A strong way to generate a password generating algorithm is, as I have said, to generate on the order of 2^60 different password generating algorithms, all (or almost all) of which are "strong" and easy to remember, and then pick one at random and use that.
The weak point here -- how you generate the 2^60 password generating algorithms, your creativity -- is mitigated because it is then fed into a random number generator (hopefully a strong one), and a random result of your creativity is used. So even if they manage to figure out your "creative" tricks, because there are 2^60 different creative tricks you thought up, they still won't be able to crack your password.
I'm just anxious that they don't crack under attempts to, say, try all combinations of names and dictionary words, or normal letter-number-symbol substitutions. (I'm thinking of ones described in the other day's Ars Technica article ( arstechnica.com/security/2012/08/passwords-under-assault ) for instance).

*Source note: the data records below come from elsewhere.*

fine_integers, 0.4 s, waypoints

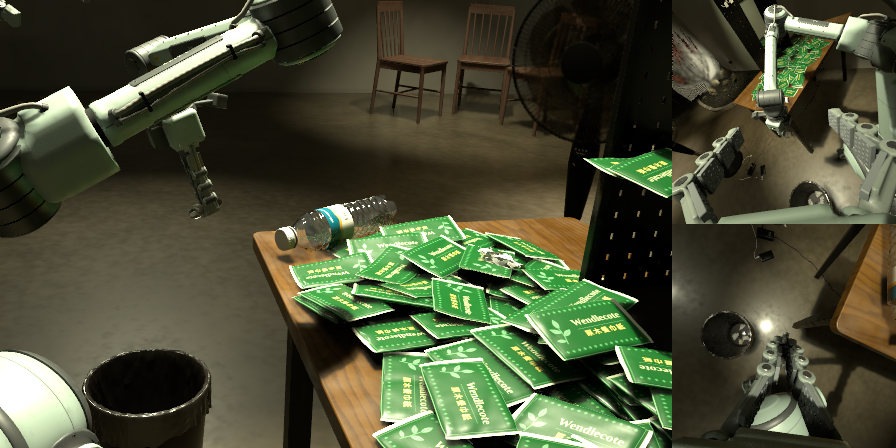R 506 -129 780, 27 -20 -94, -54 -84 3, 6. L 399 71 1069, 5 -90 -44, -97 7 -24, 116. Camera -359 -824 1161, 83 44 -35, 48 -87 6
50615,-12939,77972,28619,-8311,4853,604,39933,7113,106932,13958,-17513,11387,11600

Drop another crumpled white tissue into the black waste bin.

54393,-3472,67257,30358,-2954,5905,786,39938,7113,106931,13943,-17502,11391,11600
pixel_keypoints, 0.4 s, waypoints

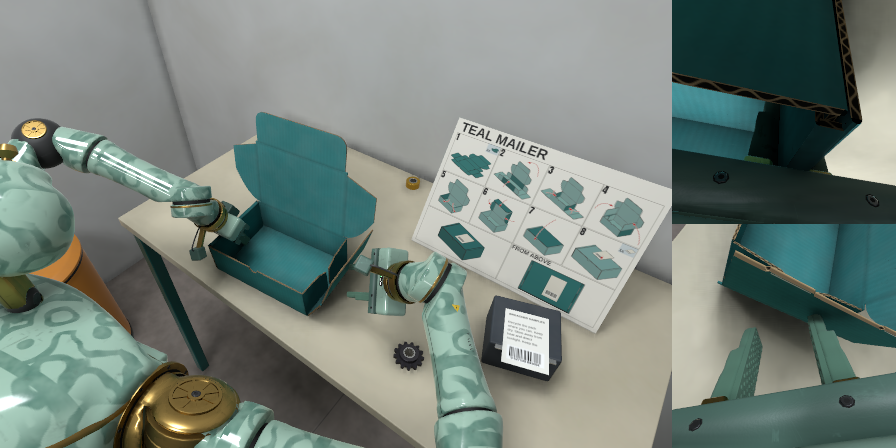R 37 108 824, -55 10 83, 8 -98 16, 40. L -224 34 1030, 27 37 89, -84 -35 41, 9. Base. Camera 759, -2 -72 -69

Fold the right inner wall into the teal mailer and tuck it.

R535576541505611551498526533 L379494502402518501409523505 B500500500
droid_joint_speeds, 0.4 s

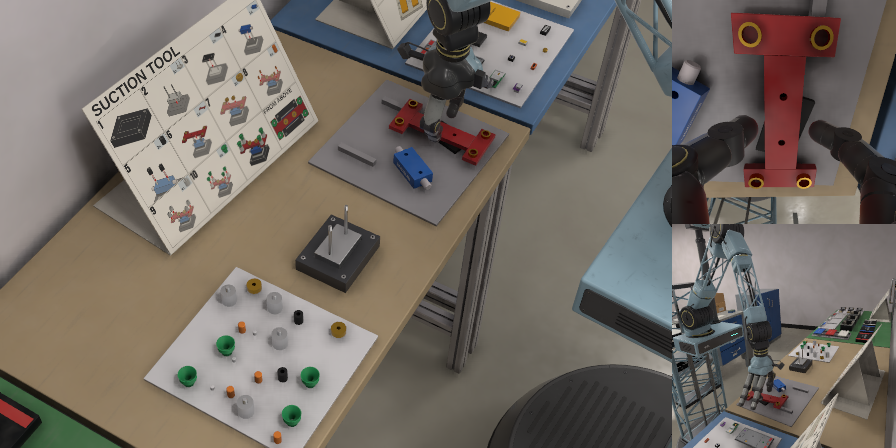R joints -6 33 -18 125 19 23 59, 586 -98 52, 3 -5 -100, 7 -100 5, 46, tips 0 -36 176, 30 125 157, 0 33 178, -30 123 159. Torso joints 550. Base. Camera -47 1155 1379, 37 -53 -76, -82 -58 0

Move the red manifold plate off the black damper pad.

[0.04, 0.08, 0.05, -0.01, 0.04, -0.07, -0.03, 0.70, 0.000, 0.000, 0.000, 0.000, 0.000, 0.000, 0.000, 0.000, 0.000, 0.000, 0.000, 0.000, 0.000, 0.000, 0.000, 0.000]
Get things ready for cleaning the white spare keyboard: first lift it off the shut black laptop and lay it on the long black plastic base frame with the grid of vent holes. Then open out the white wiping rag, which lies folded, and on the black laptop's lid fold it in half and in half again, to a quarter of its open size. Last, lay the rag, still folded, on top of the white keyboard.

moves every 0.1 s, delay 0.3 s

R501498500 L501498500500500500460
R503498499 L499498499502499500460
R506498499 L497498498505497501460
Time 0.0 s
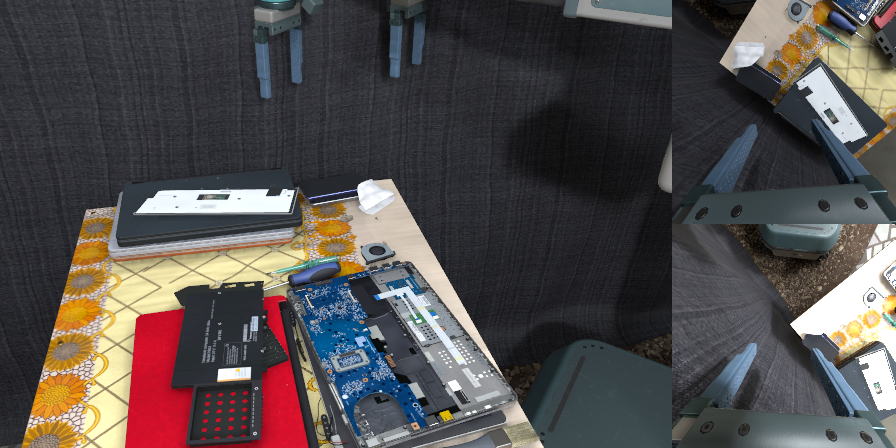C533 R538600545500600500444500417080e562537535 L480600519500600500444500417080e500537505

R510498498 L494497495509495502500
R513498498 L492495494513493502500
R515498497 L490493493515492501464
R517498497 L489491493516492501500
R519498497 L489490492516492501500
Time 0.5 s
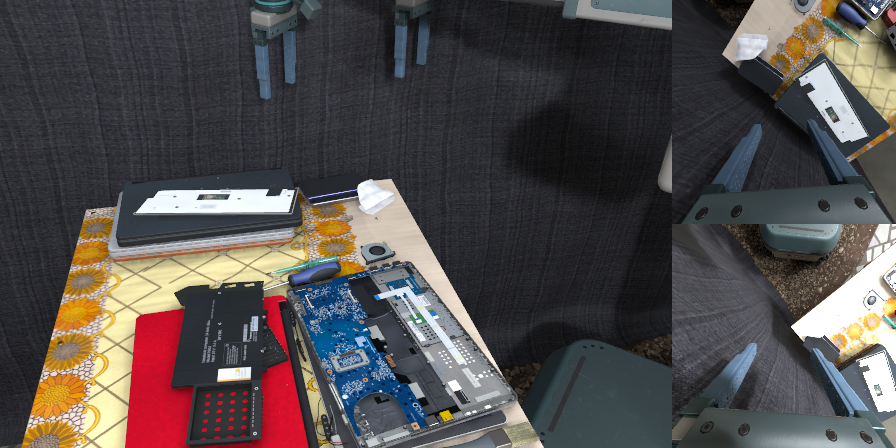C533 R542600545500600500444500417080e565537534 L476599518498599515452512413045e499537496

You know the story of the army that was, at the start of each war, extremely well prepared to fight the last war they lost?
Dictionary words and generate-all-combination attacks are the last password war. Now attackers can build up huge databases of passwords generated by real people, and exploit the patterns that those people use in their passwords to generate password generators that match how people generate passwords.
Your mechanism -- a low entropy easily reversed password system on the url -- is a password that would be marginally stronger than typing "password" on every website against that kind of attack.
The "take a strong password, append the URL of the website, then put it through a strong hashing mechanism", on the other hand, defeats this kind of attack cold.
Certainly if someone knows I'm using a formula based on site name, it's a bit weaker.
No, it is not a "bit weaker". It is simply weak.
Certainly if someone knows both that and the kind of rules I use to generate the password, it's weaker still. But it doesn't seem sensible (to me) to assume that someone does know those things.
First, you just broadcast the fact that you generate passwords based on site names. And you did so in a way that you hoped to convince others. And others pointed out that they are already doing this.
So no, what you are doing is not rare -- but rather common. And as a common technique, people trying to crack passwords will be aware of it. So the security of your password should presume that people attacking it know the general technique you are using.
From that perspective, the password you generated for XKCD - d03#0) - doesn't seem like a particularly bad password. Unless a human is sitting down and looking at all my passwords, and trying to figure out what pattern I use, is there any reason to think this doesn't just look like a machine-generated random string?
First, as noted, as a randomly generated string, that pattern is weak. And letter-number patterns are pretty common, and something that is trivial for a cracking bot to learn when attacking a large password database, without a human involved.
It would take a pretty dumb password reversing algorithm to not notice the 3# and 0) pair. I mean, the same number twice, once with a shift key pressed? Pressing the shift key does not generate a lot of bits of entropy. To an inexperienced human, that might look random, but wouldn't to anyone who put much thought into it.
And that is the problem: you aren't going to be putting all that much (experienced) thought into it, because you aren't a cryptographic expert. You don't know what kind of patterns are common or not, or what is obvious to reverse or not.
Second, as a second-order attack, going after passwords-generated-from-URL isn't that hard.
To analyze the algorithm's strength, I actually need to know how you came up with the above algorithm, rather than the details of the algorithm itself.
For that algorithm - and the one I actually use - I just made up rules similar to those until I had enough characters.
Yep, "I'm creative, so nobody else will be creative in the same way" cryptographic defence.
This is why "security through obscurity" is not security. Because your creative rules are only strong because they are "obscure" (when they aren't actually that obscure -- and, more importantly, you have no reason to think they are obscure!)
Again, my hope is that the output just looks like a machine generated password, which doesn't follow any of the usual predictions about location of capital letters at the beginning, or numbers in place of vowels in dictionary words, or four-digit years appended to proper names, and so on.
A low enough bar allows even an ant to walk over it.
And yes, it isn't hard for a machine to see a letter-number combination and check the same pattern somewhere else. Or do some comparisons of your letter-number pattern to other parts of your password, or the layout of the keyboard, or the URL that the password is attached to.
About the only defence I see your mechanism providing is that of swimming faster than the guy next to you when trying to outrun a shark. Ie, the crackers having so many people with even weaker passwords, it isn't worth bothering to attack yours. This, however, is still weak.